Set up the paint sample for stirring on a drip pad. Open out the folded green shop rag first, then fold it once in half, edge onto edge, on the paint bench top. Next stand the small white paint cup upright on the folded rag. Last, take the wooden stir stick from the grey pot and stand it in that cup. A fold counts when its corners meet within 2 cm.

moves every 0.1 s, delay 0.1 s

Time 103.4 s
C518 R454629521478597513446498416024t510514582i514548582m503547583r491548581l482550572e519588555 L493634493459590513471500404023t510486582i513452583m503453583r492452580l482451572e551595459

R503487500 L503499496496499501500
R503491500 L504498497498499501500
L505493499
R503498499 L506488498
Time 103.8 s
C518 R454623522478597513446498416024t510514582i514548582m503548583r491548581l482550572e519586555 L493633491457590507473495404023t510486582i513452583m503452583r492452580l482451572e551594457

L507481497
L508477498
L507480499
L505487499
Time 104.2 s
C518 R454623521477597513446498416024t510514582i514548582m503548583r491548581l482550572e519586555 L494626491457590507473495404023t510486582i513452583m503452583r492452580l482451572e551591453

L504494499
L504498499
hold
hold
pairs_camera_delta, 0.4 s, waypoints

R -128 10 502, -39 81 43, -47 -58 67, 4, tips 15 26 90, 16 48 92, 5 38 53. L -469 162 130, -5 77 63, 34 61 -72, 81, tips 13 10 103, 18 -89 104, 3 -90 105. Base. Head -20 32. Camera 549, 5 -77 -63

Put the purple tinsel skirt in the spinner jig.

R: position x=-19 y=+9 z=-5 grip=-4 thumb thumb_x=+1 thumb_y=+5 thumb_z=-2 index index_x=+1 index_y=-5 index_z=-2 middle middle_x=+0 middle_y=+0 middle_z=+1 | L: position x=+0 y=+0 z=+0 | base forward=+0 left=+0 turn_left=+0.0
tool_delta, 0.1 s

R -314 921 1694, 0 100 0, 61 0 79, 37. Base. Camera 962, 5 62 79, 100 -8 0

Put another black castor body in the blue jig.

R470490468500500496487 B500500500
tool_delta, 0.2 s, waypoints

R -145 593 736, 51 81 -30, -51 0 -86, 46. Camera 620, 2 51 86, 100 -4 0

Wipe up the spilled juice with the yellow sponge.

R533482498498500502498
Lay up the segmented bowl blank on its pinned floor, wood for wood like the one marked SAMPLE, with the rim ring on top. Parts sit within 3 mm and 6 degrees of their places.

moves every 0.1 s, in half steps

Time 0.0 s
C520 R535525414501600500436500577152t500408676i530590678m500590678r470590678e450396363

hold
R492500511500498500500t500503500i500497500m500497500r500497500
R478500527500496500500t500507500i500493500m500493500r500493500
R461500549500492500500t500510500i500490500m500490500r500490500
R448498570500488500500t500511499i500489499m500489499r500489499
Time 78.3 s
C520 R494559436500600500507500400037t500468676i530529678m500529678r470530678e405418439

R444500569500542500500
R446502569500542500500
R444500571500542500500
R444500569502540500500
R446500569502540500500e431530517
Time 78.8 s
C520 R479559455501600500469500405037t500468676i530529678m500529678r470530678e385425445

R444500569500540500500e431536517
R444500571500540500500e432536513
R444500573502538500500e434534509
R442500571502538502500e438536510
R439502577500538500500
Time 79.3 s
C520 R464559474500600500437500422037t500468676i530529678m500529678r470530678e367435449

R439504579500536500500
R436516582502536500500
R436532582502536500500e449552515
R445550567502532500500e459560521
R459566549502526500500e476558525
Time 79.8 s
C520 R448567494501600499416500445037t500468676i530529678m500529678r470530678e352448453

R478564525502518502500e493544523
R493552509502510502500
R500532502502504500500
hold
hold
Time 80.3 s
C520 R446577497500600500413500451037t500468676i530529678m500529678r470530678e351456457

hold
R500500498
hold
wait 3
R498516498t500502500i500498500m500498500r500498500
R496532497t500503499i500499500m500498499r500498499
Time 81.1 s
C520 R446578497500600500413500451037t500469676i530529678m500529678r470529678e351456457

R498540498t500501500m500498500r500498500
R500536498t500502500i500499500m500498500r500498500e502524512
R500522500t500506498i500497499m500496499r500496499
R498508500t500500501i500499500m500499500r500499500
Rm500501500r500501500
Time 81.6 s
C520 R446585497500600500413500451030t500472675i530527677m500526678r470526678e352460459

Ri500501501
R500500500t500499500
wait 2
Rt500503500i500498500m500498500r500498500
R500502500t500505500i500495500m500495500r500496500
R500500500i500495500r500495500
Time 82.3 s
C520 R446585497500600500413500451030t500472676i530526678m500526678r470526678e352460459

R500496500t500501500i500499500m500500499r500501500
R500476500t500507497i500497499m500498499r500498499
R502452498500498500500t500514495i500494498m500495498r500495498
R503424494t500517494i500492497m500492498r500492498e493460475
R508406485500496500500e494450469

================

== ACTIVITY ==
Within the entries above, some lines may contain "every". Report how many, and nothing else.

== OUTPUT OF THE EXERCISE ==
2